Laurel forced herself not to roll her eyes. “Could you look at it under your microscope?”

“Sure.” He turned to a long table covered with various pieces of equipment — a few of which Laurel recognized from the bio lab. A very few. He pulled a gray cover off a shiny black microscope and grabbed a slide from a box of the small glass panes separated by sheets of thin tissue paper. “Can I cut this?” he asked, looking over at her.

Laurel shuddered, remembering cutting it off of herself less than half an hour earlier, and nodded. “It’s all yours.”

David cut a tiny piece and laid it on a slide, added a yellow solution, and dropped a cover slip over the top. He clipped the slide under the lens and fiddled with the dials as he peered into the eyepiece. The minutes passed slowly as he adjusted more dials and moved the slide around, looking at it from different angles. Finally he leaned back. “All I can really tell you for certain is that it’s a piece of a plant and the cells are very active, which means it’s growing. Flowering, I assume from the color.”

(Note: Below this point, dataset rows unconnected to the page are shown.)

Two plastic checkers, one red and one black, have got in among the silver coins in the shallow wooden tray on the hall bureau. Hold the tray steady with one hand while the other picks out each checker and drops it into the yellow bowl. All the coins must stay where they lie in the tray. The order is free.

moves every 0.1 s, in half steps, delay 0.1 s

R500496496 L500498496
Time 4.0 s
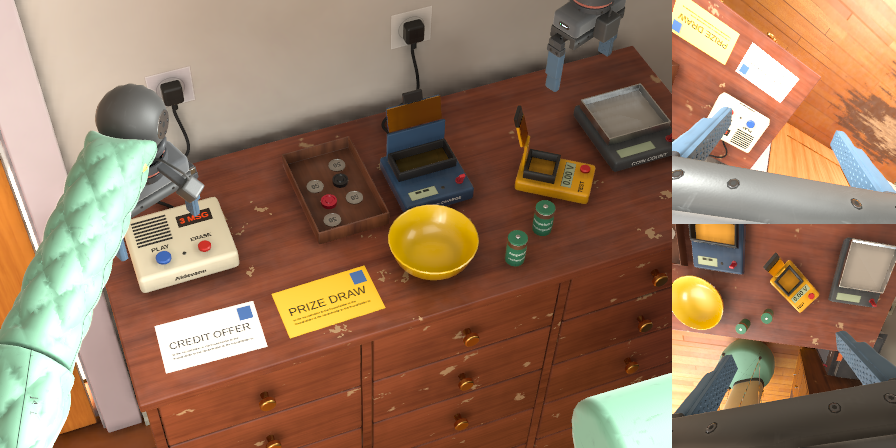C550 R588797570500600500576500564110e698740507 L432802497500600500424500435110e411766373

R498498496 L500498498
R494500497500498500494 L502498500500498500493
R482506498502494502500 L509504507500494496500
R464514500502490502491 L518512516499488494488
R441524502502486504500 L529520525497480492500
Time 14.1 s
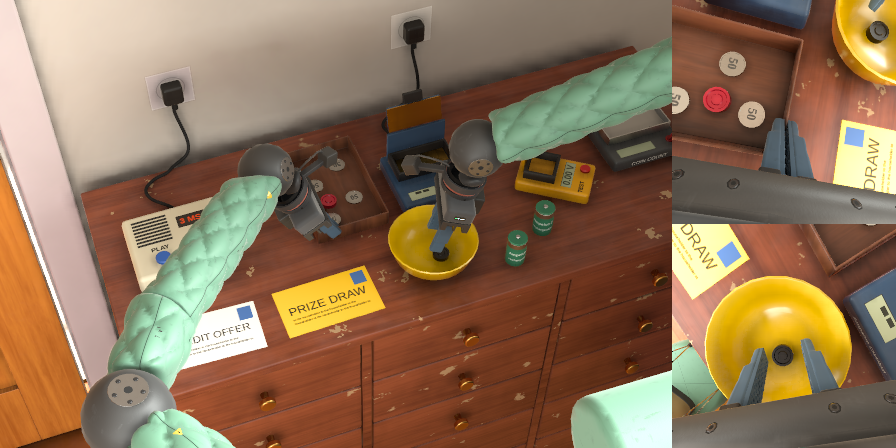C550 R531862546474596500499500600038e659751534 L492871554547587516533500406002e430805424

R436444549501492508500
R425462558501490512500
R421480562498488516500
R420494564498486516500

“A piece of a plant? Are you sure?”

“Pretty sure,” he said, looking back through the eyepiece.

“It’s not part of an…animal?”

“Uh-uh. No way.”

“How can you tell?”

He flipped through a few preprepared and labeled slides in another box. He selected one with a pinkish blob on it and went back through the process of focusing the microscope. “Come here,” he said, standing and gesturing to his chair.

She took his place and leaned tentatively forward over the microscope.

“It’s not going to bite you,” he said with laugh. “Lean in close.”

She did and opened her eyes to a pink world shot through with maroon lines and dots. “What am I supposed to be seeing?”